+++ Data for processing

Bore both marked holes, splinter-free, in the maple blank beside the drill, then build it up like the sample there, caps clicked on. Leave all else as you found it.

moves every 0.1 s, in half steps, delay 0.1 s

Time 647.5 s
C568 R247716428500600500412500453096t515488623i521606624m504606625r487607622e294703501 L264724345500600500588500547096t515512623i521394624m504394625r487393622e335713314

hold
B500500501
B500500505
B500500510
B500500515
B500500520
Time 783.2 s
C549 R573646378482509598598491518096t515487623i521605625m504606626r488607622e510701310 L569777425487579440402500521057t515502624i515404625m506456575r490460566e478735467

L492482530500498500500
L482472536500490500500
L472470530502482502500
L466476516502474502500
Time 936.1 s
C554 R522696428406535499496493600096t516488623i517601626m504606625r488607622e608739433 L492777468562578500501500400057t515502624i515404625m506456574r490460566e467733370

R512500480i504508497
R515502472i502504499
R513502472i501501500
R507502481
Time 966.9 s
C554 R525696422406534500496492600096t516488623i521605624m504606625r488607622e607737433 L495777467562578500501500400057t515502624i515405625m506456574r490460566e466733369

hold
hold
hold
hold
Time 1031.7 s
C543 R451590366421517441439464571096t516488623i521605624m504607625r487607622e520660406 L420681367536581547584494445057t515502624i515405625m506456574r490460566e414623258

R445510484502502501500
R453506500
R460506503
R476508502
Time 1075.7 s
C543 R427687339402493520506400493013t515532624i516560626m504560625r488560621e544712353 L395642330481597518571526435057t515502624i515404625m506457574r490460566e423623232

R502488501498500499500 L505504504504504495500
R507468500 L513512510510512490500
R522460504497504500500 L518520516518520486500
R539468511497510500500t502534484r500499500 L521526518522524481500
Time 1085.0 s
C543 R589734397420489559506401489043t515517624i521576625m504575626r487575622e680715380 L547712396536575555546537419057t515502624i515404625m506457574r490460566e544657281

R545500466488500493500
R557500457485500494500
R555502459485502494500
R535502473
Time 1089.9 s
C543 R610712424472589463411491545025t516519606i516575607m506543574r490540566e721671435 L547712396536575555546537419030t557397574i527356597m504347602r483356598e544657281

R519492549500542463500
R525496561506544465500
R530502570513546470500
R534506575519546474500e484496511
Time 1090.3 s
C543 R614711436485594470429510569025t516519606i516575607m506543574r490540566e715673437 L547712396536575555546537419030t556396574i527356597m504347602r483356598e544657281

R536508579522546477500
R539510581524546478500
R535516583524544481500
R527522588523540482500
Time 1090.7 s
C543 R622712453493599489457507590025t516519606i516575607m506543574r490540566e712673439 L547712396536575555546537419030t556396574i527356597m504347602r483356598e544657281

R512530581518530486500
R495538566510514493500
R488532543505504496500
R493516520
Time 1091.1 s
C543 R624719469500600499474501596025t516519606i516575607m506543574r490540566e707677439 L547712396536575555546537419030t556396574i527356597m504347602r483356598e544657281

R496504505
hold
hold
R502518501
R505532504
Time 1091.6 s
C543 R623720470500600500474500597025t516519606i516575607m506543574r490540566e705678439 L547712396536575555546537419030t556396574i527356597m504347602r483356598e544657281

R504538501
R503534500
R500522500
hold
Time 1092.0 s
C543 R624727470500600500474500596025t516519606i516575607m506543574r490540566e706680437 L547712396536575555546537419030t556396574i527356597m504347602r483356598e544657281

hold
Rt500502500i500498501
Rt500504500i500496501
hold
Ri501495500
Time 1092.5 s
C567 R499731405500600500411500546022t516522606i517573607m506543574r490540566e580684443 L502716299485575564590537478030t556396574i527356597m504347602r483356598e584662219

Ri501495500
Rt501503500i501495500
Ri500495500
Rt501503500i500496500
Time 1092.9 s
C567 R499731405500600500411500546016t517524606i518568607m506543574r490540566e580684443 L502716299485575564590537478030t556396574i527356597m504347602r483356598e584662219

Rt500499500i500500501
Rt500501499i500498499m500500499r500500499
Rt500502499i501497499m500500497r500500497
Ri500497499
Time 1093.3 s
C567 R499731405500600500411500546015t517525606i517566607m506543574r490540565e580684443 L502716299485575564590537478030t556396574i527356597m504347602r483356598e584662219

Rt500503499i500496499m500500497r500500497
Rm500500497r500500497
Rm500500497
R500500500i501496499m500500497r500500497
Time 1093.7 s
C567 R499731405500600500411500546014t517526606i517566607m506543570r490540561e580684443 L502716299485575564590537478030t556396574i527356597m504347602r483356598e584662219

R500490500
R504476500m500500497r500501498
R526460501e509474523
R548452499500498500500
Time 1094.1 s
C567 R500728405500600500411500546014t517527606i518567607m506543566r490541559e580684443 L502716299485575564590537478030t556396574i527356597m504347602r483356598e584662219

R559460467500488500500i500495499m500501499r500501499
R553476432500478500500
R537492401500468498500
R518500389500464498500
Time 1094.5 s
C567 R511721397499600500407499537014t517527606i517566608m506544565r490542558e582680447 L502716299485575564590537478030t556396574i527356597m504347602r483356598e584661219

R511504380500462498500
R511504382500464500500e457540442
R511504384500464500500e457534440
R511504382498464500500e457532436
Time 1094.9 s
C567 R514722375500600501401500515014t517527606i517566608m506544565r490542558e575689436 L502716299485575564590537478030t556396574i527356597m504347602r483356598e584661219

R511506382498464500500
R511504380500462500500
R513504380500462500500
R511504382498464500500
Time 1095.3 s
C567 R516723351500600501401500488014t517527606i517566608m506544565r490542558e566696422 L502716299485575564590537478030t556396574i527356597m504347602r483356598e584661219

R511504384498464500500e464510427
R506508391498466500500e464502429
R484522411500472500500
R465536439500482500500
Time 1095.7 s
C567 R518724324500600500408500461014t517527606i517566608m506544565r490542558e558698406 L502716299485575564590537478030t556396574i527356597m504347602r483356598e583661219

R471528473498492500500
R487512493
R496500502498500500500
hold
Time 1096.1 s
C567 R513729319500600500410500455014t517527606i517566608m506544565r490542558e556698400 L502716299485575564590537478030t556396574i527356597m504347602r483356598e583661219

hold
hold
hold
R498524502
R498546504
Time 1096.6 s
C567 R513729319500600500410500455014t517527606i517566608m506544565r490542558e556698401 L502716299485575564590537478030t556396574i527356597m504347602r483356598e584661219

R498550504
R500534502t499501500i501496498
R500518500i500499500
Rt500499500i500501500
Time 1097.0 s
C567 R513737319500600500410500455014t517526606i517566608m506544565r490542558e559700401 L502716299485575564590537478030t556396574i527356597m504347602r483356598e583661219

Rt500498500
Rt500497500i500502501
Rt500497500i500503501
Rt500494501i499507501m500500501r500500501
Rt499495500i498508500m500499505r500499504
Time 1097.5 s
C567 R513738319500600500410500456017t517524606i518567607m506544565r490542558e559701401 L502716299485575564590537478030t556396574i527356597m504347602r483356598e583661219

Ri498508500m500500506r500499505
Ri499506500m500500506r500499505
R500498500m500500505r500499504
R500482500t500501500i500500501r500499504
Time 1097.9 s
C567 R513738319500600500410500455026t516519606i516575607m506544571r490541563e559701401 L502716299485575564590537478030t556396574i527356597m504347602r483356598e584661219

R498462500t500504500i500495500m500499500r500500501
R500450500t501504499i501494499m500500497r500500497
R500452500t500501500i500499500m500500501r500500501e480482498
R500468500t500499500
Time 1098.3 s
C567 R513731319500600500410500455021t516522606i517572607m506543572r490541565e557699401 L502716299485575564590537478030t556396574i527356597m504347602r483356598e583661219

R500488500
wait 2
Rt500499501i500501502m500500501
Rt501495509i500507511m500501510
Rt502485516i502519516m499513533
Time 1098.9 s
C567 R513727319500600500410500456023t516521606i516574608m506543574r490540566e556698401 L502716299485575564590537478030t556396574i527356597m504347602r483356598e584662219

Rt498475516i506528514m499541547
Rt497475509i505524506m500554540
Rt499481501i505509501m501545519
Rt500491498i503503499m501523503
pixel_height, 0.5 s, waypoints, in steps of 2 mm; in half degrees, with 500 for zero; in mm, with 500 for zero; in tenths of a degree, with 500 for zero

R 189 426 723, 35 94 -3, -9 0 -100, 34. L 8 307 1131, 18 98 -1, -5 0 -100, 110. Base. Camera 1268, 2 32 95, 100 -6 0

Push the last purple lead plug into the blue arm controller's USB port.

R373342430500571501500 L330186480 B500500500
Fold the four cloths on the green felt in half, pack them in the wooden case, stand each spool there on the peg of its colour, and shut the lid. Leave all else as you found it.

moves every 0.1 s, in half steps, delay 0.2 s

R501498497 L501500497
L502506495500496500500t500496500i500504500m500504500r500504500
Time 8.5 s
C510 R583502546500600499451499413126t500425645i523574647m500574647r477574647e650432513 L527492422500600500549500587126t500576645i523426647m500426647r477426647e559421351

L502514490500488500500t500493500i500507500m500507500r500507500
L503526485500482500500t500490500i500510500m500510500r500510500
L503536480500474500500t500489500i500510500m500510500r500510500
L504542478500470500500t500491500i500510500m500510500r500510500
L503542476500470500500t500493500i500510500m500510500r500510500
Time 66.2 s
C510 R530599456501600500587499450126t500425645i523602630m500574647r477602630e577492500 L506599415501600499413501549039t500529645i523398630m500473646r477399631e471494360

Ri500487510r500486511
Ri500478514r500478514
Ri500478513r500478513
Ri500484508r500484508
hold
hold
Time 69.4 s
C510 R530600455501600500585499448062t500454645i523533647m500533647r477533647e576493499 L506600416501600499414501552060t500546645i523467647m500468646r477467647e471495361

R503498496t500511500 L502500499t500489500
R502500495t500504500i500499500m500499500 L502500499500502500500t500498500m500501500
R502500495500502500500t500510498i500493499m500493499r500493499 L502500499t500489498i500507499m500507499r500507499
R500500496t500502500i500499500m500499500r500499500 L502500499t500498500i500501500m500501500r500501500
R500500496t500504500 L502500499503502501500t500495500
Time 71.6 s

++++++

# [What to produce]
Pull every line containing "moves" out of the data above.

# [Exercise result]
moves every 0.1 s, in half steps, delay 0.1 s
moves every 0.1 s, in half steps, delay 0.2 s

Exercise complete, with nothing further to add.